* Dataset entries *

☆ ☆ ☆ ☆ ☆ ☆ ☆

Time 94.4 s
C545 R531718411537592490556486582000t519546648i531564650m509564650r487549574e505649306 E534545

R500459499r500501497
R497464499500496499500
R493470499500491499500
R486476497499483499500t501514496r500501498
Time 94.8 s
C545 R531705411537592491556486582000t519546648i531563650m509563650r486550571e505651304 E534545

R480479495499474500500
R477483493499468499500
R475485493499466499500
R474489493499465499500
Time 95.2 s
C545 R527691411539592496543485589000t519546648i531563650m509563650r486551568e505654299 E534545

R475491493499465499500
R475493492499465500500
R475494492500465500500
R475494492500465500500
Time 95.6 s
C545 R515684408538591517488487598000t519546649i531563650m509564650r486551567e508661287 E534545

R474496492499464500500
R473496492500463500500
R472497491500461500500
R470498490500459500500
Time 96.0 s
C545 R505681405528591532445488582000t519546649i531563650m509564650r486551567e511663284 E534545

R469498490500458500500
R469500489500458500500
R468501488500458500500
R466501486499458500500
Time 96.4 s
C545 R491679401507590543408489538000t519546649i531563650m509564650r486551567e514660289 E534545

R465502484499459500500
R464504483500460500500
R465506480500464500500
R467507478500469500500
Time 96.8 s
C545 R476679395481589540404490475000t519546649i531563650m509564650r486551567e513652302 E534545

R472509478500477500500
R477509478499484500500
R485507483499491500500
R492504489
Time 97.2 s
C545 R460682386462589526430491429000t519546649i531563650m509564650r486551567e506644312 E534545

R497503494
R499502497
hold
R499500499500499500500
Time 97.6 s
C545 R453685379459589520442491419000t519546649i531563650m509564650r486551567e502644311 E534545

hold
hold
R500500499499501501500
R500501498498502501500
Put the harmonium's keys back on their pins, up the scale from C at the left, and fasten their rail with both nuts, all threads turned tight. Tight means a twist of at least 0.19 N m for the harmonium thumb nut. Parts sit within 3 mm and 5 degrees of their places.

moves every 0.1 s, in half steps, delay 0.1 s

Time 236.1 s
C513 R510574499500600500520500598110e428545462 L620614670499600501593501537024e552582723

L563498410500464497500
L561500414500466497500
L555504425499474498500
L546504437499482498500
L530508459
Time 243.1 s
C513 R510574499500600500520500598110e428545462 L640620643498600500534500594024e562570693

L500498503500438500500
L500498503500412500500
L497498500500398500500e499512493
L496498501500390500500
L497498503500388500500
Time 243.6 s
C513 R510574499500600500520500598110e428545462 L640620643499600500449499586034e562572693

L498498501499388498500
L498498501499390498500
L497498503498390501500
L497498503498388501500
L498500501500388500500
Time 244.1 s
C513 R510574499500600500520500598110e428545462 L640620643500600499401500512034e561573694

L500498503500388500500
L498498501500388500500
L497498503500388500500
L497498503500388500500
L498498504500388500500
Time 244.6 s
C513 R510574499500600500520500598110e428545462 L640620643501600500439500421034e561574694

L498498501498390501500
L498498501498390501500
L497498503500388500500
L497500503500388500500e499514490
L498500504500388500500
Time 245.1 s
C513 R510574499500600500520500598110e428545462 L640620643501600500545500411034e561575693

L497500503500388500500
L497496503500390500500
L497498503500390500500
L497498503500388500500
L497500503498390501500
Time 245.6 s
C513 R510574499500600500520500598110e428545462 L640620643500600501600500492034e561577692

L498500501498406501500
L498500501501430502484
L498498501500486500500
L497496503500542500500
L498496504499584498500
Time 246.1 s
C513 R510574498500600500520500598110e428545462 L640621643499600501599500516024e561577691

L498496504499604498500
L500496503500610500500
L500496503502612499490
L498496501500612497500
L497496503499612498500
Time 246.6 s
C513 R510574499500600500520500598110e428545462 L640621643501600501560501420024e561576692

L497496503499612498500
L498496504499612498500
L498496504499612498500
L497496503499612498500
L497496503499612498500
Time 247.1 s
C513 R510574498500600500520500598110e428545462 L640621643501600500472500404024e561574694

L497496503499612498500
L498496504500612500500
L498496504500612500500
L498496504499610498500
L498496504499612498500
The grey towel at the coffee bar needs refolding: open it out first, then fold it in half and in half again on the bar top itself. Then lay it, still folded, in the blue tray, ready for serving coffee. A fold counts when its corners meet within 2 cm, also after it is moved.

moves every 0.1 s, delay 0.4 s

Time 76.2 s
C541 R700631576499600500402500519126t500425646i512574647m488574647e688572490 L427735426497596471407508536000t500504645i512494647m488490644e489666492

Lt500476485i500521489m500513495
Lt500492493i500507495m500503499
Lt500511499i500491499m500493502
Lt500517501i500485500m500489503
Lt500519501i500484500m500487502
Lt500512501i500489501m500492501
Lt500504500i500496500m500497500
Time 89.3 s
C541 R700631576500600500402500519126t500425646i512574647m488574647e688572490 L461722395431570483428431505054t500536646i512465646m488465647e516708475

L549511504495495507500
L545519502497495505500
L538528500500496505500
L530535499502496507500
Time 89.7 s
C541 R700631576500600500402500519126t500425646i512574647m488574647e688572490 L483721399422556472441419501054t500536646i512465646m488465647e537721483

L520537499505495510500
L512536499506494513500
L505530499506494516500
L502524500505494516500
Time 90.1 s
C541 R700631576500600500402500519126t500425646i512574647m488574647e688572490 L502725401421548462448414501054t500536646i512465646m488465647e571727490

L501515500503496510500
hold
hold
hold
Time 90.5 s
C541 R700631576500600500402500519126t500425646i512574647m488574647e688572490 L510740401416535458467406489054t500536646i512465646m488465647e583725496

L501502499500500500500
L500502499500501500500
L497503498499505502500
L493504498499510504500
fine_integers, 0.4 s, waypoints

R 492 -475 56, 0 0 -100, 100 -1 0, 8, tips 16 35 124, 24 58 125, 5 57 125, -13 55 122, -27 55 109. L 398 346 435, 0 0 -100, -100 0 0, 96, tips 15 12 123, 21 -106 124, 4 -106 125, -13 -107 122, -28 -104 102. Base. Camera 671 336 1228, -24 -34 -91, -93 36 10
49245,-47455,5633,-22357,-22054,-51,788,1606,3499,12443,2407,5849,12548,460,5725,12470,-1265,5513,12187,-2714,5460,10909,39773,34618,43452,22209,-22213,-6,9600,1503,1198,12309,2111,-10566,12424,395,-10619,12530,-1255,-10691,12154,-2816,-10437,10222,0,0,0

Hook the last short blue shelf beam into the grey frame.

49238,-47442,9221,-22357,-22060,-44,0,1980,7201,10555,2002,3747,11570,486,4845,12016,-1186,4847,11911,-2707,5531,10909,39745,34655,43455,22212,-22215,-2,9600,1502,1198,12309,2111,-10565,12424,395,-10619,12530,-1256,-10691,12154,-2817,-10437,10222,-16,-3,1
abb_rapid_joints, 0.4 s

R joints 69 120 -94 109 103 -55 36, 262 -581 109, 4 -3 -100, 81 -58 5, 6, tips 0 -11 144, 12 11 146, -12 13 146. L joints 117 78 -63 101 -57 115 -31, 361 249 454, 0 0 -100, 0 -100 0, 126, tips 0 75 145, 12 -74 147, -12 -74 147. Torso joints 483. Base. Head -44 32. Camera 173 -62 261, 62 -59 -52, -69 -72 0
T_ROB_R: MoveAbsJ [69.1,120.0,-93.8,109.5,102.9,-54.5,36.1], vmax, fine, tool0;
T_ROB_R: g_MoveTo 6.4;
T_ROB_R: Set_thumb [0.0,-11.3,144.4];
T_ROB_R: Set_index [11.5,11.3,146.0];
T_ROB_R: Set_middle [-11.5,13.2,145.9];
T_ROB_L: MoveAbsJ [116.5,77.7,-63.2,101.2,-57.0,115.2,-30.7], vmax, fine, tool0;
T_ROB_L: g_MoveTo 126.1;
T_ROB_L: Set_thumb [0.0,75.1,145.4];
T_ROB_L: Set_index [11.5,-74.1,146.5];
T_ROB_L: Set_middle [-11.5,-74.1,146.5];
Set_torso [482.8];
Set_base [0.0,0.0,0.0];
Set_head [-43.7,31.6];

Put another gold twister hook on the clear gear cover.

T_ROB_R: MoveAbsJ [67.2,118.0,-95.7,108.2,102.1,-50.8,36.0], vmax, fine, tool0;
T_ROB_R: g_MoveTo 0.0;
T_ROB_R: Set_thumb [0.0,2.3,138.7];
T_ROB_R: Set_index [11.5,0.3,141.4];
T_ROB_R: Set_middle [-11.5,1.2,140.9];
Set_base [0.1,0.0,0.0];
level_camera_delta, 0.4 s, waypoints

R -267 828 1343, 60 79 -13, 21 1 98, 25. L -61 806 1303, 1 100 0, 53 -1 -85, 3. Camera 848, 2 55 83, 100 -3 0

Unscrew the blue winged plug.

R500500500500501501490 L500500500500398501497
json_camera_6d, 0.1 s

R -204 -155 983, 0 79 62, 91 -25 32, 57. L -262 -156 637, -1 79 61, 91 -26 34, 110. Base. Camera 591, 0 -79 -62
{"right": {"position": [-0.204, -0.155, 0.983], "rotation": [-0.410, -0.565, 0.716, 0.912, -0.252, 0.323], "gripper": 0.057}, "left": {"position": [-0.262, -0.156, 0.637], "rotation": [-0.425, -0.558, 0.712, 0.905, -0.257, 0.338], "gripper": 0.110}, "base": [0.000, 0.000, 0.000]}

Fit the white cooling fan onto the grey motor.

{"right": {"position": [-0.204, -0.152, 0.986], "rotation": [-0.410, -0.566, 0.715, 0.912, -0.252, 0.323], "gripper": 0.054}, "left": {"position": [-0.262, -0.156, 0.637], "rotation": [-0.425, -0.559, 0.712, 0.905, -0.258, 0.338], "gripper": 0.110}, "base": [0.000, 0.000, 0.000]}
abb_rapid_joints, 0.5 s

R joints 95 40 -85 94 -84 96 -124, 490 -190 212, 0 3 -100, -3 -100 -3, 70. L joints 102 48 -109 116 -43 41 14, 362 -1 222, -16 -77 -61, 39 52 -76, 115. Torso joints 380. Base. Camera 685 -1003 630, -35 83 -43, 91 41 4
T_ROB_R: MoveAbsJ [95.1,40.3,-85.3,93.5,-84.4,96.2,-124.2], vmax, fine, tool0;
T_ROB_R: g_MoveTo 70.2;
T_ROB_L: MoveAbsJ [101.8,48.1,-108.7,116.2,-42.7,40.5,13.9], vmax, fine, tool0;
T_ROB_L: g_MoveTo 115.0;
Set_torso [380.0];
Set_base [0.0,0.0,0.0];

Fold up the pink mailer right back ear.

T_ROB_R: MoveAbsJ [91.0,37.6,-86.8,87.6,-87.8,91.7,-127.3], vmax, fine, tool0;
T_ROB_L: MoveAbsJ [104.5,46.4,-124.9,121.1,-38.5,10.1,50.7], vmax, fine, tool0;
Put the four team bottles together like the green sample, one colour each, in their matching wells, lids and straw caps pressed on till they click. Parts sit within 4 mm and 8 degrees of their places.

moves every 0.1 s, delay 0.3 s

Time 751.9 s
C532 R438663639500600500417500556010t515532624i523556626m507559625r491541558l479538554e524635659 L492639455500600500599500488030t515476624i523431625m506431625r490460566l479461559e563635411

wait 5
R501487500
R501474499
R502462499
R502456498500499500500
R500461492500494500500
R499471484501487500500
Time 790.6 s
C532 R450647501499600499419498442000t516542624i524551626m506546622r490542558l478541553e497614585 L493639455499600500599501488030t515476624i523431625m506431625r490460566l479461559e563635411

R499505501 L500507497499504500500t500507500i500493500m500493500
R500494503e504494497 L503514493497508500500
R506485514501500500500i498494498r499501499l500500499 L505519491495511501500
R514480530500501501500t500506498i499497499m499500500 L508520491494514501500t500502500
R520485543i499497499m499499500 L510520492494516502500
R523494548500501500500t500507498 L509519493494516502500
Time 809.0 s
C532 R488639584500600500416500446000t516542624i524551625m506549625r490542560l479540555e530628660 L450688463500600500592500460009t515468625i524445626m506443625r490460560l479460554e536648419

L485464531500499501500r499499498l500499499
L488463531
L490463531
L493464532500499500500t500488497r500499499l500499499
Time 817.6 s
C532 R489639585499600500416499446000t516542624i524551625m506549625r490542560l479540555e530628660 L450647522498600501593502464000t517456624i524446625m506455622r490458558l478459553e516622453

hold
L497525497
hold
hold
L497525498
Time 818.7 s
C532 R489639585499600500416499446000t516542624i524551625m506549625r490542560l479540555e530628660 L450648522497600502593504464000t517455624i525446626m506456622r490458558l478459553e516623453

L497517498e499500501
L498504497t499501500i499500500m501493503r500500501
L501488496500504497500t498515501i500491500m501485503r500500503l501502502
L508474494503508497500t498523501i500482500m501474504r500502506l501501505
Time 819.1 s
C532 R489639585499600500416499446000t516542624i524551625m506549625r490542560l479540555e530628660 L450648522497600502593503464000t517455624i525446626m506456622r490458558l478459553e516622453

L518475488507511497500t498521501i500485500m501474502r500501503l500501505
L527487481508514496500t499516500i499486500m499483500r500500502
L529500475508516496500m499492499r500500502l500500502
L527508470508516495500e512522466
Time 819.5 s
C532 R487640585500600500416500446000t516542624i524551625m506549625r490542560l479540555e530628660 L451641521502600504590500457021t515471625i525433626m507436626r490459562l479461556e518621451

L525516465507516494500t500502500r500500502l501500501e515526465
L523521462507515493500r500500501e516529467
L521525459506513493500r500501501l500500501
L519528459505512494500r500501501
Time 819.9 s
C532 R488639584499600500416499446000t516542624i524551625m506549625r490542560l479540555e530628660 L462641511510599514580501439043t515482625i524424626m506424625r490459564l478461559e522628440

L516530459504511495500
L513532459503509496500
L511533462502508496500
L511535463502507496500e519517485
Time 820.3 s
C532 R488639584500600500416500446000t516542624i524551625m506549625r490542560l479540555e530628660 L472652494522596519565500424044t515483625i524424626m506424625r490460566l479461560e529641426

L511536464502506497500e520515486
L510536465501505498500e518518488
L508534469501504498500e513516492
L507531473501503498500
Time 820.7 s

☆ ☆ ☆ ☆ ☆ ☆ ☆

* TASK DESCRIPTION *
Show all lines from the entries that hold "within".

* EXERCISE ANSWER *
Put the harmonium's keys back on their pins, up the scale from C at the left, and fasten their rail with both nuts, all threads turned tight. Tight means a twist of at least 0.19 N m for the harmonium thumb nut. Parts sit within 3 mm and 5 degrees of their places.
The grey towel at the coffee bar needs refolding: open it out first, then fold it in half and in half again on the bar top itself. Then lay it, still folded, in the blue tray, ready for serving coffee. A fold counts when its corners meet within 2 cm, also after it is moved.
Put the four team bottles together like the green sample, one colour each, in their matching wells, lids and straw caps pressed on till they click. Parts sit within 4 mm and 8 degrees of their places.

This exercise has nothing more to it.